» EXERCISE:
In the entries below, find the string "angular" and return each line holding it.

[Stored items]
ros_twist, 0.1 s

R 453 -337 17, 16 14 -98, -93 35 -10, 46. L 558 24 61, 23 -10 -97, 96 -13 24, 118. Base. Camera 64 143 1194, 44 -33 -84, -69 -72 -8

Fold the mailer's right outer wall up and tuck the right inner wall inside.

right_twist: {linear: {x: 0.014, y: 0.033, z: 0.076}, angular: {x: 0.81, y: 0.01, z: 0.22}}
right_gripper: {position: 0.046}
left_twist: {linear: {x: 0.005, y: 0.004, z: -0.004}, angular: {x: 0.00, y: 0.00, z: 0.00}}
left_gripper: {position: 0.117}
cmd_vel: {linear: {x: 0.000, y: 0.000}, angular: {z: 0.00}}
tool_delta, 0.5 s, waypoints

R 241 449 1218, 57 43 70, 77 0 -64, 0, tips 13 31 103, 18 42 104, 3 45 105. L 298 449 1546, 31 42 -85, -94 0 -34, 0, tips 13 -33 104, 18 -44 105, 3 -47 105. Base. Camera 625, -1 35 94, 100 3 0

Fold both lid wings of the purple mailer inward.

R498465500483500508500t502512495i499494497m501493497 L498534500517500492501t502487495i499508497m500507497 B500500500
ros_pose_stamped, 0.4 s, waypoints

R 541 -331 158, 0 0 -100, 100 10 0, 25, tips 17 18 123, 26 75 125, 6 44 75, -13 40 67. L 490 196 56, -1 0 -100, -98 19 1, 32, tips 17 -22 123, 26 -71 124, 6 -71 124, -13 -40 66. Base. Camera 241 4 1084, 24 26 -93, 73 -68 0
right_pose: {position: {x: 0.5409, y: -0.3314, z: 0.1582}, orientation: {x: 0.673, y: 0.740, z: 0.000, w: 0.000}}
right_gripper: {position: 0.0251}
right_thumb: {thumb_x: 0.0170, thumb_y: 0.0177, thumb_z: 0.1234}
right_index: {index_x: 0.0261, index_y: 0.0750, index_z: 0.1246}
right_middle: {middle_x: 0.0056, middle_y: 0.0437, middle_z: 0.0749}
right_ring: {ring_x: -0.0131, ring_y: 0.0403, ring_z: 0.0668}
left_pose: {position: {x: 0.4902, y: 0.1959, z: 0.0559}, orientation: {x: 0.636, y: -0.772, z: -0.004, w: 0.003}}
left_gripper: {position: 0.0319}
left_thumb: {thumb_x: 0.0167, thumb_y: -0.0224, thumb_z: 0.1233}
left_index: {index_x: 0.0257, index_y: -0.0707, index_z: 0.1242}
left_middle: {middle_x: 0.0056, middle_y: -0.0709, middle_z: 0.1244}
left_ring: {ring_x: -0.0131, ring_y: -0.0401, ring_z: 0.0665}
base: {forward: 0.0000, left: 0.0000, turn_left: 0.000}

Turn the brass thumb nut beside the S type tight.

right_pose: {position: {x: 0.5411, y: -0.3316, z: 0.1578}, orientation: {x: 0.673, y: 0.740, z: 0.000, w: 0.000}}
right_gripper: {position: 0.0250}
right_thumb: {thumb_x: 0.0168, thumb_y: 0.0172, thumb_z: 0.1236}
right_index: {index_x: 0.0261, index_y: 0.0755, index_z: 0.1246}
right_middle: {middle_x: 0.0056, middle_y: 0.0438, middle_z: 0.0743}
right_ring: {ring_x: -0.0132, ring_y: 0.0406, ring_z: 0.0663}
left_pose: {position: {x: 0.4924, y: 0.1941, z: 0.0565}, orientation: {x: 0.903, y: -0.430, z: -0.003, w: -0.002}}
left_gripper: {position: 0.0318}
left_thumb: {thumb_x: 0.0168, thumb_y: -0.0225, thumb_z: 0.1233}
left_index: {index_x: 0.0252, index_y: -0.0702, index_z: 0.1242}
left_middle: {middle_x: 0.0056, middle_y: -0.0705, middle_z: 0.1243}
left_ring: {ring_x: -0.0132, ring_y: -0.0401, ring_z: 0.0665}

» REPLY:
right_twist: {linear: {x: 0.014, y: 0.033, z: 0.076}, angular: {x: 0.81, y: 0.01, z: 0.22}}
left_twist: {linear: {x: 0.005, y: 0.004, z: -0.004}, angular: {x: 0.00, y: 0.00, z: 0.00}}
cmd_vel: {linear: {x: 0.000, y: 0.000}, angular: {z: 0.00}}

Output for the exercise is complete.